Ven­te à emporter (AI)
  • Le HGer AG con­fir­me qu’un Secret des affai­res tout fait important pour l’or­ga­ni­sa­ti­on et les résul­tats de l’entre­pri­se qui n’est pas géné­ra­le­ment accessible.
  • Des mesu­res de pro­tec­tion tel­les qu’un réseau inter­ne pro­té­gé par un mot de pas­se atte­stent de l’ef­fi­ca­ci­té du système. Volon­té de gar­der le secret de l’entre­pri­se même sans iden­ti­fi­ca­ti­on explicite.
  • La simp­le uti­li­sa­ti­on d’un fichier cli­ent par un inter­mé­di­ai­re auto­ri­sé ne relè­ve pas de l’ar­tic­le 6 de la LCD ; Art. 5 let. b LCD n’é­tait pas appli­ca­ble ici.

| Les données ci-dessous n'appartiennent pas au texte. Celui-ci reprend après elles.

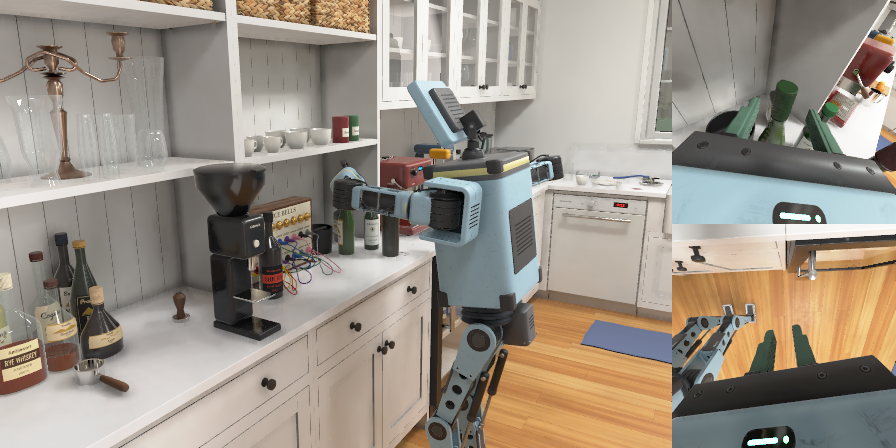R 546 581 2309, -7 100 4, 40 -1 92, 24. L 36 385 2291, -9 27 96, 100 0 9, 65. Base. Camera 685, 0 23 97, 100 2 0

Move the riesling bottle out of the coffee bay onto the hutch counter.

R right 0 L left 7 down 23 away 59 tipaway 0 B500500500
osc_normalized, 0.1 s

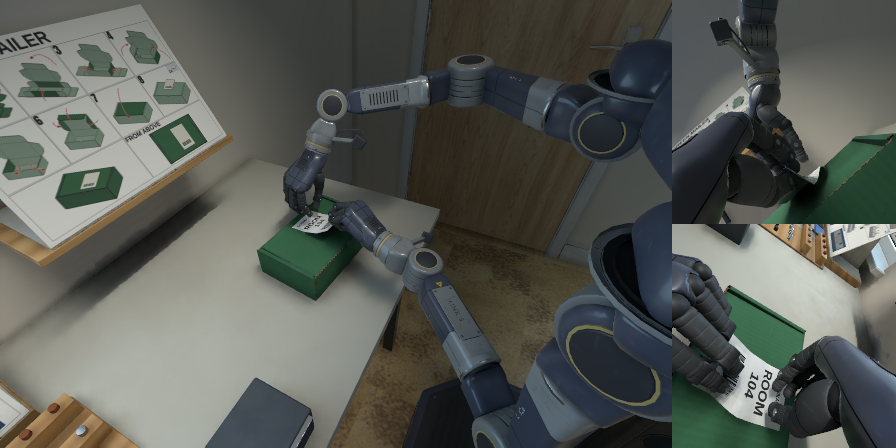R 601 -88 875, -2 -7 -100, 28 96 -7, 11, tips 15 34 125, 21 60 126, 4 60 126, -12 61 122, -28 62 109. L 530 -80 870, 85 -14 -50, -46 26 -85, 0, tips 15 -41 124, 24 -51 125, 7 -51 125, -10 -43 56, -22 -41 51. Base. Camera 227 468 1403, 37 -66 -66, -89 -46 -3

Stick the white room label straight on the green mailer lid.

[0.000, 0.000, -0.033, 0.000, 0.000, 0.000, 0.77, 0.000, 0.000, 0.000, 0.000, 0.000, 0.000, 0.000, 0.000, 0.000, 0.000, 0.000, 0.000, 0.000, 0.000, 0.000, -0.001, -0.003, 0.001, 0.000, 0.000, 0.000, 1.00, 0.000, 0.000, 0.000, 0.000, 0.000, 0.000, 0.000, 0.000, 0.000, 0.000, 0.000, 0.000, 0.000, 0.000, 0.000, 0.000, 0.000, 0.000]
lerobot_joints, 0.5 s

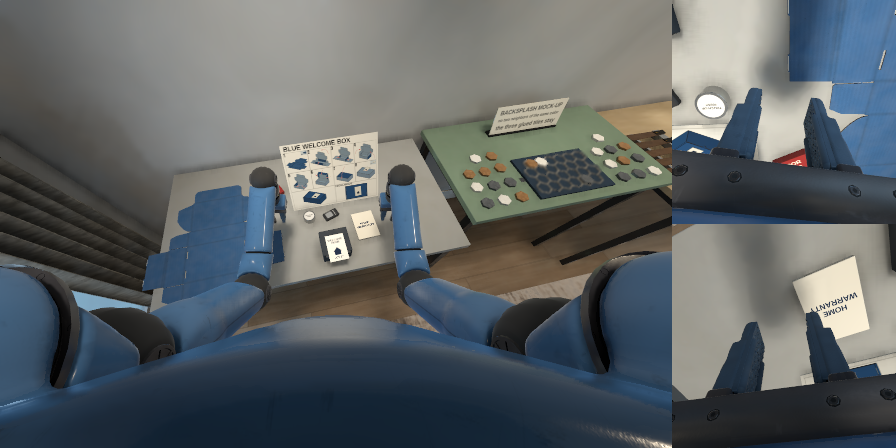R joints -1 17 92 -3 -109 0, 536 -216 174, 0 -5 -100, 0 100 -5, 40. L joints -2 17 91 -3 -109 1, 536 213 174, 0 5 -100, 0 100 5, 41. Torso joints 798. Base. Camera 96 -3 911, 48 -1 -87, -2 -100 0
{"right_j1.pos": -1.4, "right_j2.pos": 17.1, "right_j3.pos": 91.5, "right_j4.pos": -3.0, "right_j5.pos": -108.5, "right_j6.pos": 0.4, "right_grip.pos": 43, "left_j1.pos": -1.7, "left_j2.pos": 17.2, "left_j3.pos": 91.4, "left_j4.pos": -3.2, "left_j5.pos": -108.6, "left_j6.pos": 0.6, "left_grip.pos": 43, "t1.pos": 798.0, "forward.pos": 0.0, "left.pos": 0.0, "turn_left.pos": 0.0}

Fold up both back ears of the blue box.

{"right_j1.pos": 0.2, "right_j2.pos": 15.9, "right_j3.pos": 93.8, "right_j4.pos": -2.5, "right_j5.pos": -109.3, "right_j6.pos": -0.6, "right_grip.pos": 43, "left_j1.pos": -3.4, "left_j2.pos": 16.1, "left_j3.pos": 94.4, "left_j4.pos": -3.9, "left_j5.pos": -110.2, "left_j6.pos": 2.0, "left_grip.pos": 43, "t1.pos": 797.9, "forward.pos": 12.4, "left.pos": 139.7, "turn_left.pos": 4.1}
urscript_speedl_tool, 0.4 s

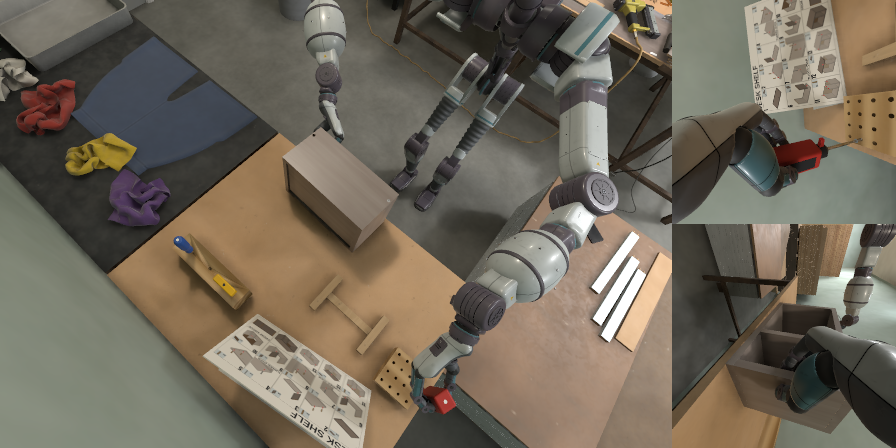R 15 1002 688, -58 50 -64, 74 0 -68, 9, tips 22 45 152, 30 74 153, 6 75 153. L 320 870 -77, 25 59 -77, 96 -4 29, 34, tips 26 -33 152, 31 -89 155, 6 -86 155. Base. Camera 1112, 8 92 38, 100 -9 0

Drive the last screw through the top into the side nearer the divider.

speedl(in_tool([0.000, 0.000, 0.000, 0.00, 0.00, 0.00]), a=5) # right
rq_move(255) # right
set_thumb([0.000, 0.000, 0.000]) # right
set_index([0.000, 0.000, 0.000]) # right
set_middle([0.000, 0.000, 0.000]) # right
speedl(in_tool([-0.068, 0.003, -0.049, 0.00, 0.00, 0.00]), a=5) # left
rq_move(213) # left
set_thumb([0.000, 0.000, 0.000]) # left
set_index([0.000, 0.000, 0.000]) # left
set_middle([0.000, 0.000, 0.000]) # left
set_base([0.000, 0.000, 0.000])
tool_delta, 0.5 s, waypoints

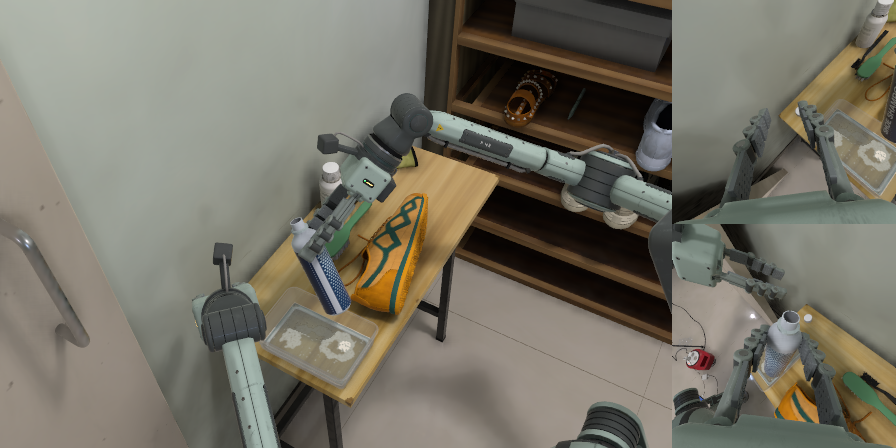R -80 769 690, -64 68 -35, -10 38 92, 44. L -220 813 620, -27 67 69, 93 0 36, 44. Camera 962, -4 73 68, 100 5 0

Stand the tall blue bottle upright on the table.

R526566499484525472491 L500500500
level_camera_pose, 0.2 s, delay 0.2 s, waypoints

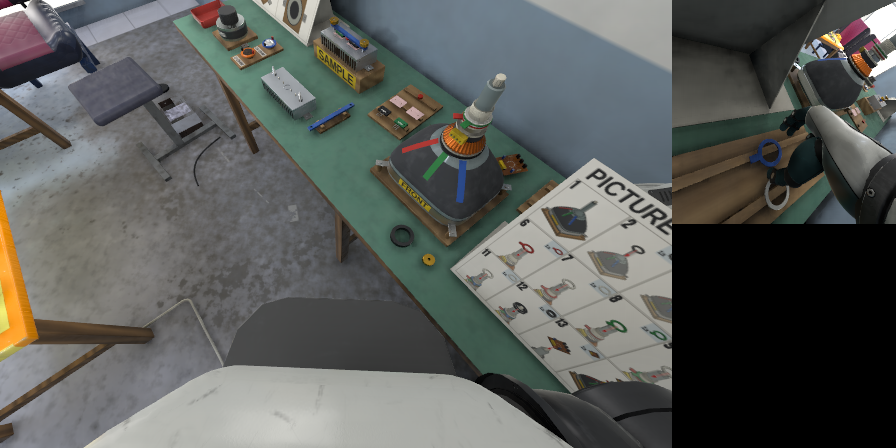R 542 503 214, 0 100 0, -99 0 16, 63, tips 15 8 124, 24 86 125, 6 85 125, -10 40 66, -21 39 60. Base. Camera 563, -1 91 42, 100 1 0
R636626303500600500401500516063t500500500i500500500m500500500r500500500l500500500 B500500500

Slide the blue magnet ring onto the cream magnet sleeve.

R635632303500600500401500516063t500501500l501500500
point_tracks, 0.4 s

Une orga­ni­satri­ce de voya­ges dans un pays don­né pour un sport par­ti­cu­lier – dans le juge­ment, ces indi­ca­ti­ons ont été sup­p­ri­mées – a deman­dé devant le TF AG d’in­terd­ire super­pro­vi­so­i­re­ment à une con­cur­ren­te d’ex­ploi­ter un fichier de cli­ents, notam­ment en s’adressant à eux par cour­ri­er ou par voie élec­tro­ni­que. Le fichier aurait été trans­mis à la con­cur­ren­te par une anci­en­ne inter­mé­di­ai­re de la requérante.

Le HGer AG s’ex­prime dans le Arrêt HSU.2024.1 du 3 jan­vier 2024 d’a­bord vers le Secret des affai­res au sens de l’ar­tic­le 6 de la LCD :

  • Un Secret des affai­res est tout fait important pour l’or­ga­ni­sa­ti­on et l’ac­ti­vi­té com­mer­cia­le d’u­ne ent­re­pri­se et qui peut donc avoir une influence sur les résul­tats de celle-ci.
  • Un Mystère est pré­sent lorsque les faits en que­sti­on sont rela­ti­ve­ment incon­nus, c’est-à-dire qu’ils ne sont ni évi­dents ni acce­s­si­bles à tous. C’est le cas tant que le déten­teur du secret a la pos­si­bi­li­té de fait ou de droit d’o­ri­en­ter la dif­fu­si­on de l’in­for­ma­ti­on et que l’in­for­ma­ti­on ne peut pas être obte­nue à peu de frais.
  • Lorsqu’u­ne ent­re­pri­se pro­tège le réseau inter­ne de l’entre­pri­se par un mot de pas­se et s’assu­re ain­si que les don­nées stockées sur le ser­veur de l’entre­pri­se ne peu­vent être con­sul­tées que par un cer­cle rest­reint de per­son­nes et ne sont donc ni acce­s­si­bles à tous, ni évi­den­tes, cela signi­fie éga­le­ment que le Volon­té de gar­der le secret de l’entre­pri­se ; ces don­nées ne doi­vent pas être qua­li­fi­ées de “con­fi­den­ti­el­les”.
  • Dans le cas pré­sent, tous ces élé­ments étai­ent réunis. Tou­te­fois, l’in­ter­mé­di­ai­re était auto­ri­sé à accé­der au fichier cli­ents – et non pas à l’ex­ploi­ter, mais la simp­le explo­ita­ti­on n’est pas cou­ver­te par l’art. 6 LCD.

Art. 5 let. b LCD (Explo­ita­ti­on de la pre­sta­ti­on d’au­trui) – non invo­quée, mais exami­née par le TF AG – n’é­tait ensuite pas per­ti­nen­te, car le fichier cli­ents avait été con­sti­tué par l’in­ter­mé­di­ai­re en col­la­bo­ra­ti­on avec le requérant.